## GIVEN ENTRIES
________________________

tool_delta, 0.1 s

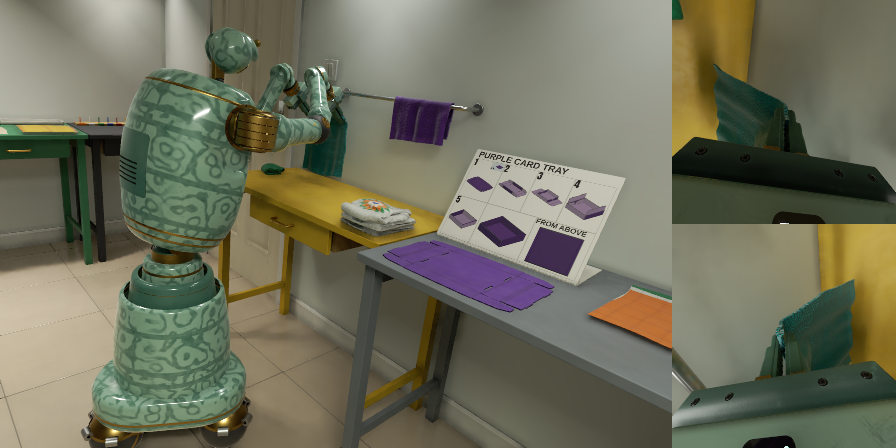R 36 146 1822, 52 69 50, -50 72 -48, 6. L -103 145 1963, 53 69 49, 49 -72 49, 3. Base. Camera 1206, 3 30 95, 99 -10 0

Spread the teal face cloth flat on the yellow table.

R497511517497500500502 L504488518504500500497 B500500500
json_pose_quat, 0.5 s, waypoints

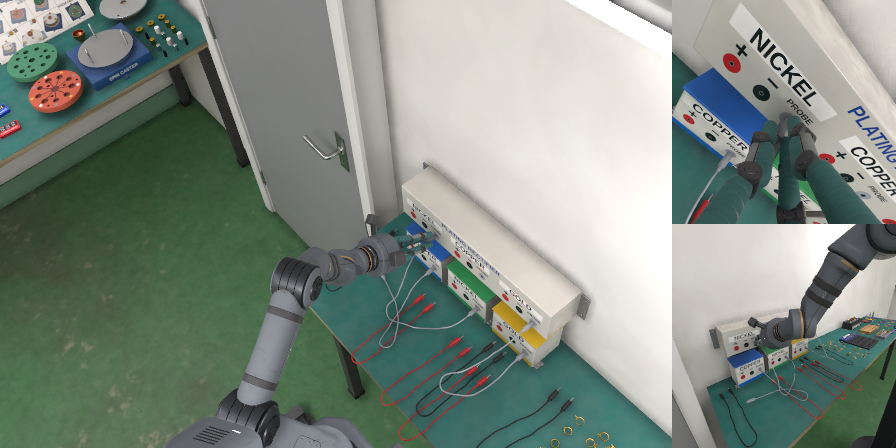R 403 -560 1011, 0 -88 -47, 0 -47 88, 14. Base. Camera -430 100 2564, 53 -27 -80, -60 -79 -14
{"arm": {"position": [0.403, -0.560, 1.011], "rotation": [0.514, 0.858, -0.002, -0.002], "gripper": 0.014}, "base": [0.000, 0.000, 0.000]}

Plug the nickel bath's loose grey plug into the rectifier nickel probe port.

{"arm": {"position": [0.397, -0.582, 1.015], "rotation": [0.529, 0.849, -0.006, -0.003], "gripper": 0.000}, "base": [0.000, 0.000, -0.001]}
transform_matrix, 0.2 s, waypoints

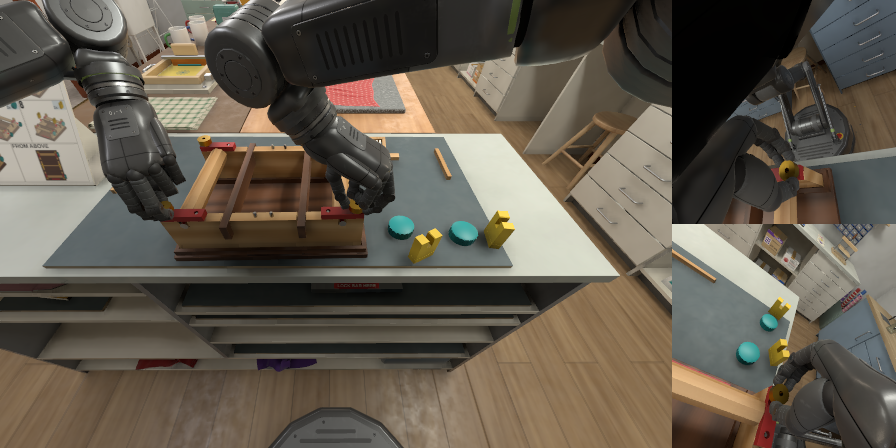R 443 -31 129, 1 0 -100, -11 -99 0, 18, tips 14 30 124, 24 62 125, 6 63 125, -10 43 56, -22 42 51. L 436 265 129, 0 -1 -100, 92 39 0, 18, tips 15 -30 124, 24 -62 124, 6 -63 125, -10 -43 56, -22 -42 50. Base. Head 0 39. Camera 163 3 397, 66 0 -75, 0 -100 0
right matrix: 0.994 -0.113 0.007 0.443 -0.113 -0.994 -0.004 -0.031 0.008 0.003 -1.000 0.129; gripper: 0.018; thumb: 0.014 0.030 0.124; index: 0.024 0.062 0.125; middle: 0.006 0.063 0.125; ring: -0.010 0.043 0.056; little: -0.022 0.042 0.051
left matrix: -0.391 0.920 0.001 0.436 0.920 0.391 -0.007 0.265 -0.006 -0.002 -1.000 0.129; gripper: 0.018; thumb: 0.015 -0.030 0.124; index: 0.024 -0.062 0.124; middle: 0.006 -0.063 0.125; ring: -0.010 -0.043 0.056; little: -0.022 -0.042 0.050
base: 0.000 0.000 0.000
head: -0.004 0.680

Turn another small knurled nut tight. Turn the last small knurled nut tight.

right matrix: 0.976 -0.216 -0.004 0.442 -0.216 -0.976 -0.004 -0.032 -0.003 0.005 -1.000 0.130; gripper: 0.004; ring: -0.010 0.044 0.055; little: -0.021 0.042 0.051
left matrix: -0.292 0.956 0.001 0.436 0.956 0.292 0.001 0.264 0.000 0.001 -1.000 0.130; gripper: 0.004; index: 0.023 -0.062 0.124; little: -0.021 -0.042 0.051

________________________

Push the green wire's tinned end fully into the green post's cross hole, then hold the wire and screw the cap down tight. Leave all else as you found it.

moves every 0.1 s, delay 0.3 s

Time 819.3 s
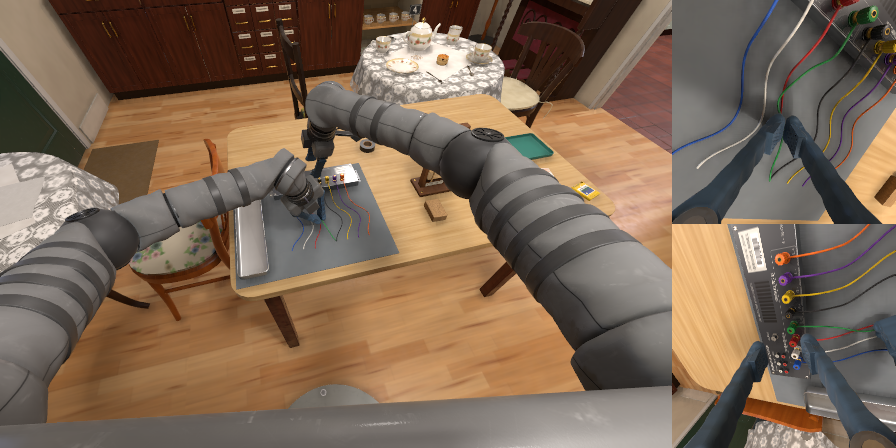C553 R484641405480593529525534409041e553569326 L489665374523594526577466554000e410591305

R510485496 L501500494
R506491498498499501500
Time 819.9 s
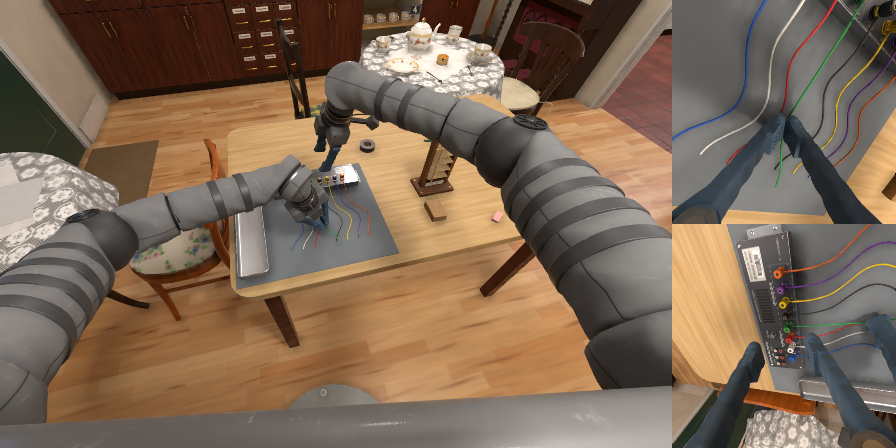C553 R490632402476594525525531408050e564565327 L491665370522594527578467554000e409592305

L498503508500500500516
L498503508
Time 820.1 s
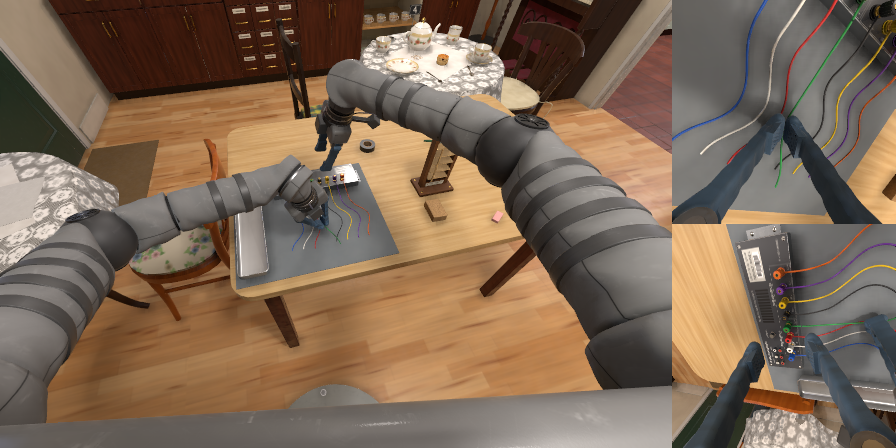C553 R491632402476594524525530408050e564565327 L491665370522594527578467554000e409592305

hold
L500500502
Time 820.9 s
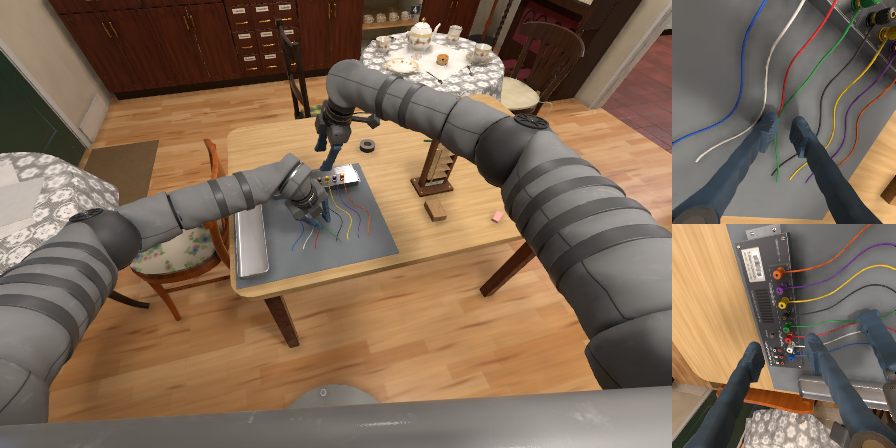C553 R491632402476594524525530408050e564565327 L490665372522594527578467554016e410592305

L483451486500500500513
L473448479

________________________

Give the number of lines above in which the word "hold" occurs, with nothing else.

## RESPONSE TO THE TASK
2